Grace let the tears come again, for her, for William and all he could have been. For once in her life, she was utterly without hope.

Chapter Thirteen

Rawden woke to a pounding, like a horse and carriage thundering through his brain. He groaned aloud, disturbing the woman sleeping beside him. The redhead stirred and squinted up at him in the half-light of dawn trickling in through the threadbare curtains. The sheet fell from her curvaceous body, revealing ample breasts and pale amber nipples standing proud in the morning’s chill. Rawden vaguely remembered burying his head between them for comfort and wanting to sob himself to sleep with his manhood still inside her the night before.

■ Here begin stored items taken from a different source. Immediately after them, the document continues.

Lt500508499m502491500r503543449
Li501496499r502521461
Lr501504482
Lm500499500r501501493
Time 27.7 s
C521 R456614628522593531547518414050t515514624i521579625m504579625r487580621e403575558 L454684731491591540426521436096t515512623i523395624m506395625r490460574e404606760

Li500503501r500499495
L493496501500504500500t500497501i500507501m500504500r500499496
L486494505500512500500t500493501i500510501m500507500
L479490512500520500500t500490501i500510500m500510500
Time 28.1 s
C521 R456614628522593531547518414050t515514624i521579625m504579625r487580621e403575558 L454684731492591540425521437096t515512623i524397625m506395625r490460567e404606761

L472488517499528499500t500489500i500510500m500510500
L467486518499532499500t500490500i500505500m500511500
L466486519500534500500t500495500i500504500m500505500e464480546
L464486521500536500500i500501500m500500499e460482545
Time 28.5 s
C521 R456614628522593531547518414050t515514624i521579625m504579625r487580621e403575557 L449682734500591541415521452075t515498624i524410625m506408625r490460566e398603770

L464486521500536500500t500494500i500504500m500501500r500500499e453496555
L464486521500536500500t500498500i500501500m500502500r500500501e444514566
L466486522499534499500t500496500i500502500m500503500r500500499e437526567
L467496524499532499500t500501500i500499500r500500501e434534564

He groaned again. God, how much ale had he downed last night? Too much, for his temples pounded like a drumbeat, and his stomach roiled. He dearly hoped he had not shamed himself by a quivering show of weakness as his grief had come upon him like an unstoppable wave of agony.

He jerked when cold fingers circled his manhood and grasped him tightly. ‘Ready again, Sir? You so tireless and so hard and strong, like a bull.’ Her bad English irritated him for no good reason. The whore’s other hand stroked his chest hair as she kissed his cheek. He smelled cheap perfume, sex and stale sheets.

Rawden threw himself out of bed, rushed to the fireplace and vomited.

‘That not polite,’ wailed the whore, followed by some expletives which Rawden was at a loss to translate.

‘Nothing we did to each other last night was even vaguely in the realm of polite, woman,’ snapped Rawden with unnecessary harshness.

‘Que? You not like, but I still want pay!’ she continued.

‘What the devil is going on?’ The voice came from the depths of a curtained, four-poster bed on the other side of the room. Hardy emerged and scratched his head, bleary-eyed and yawning. He was followed by a brunette who frowned and snuggled against his back.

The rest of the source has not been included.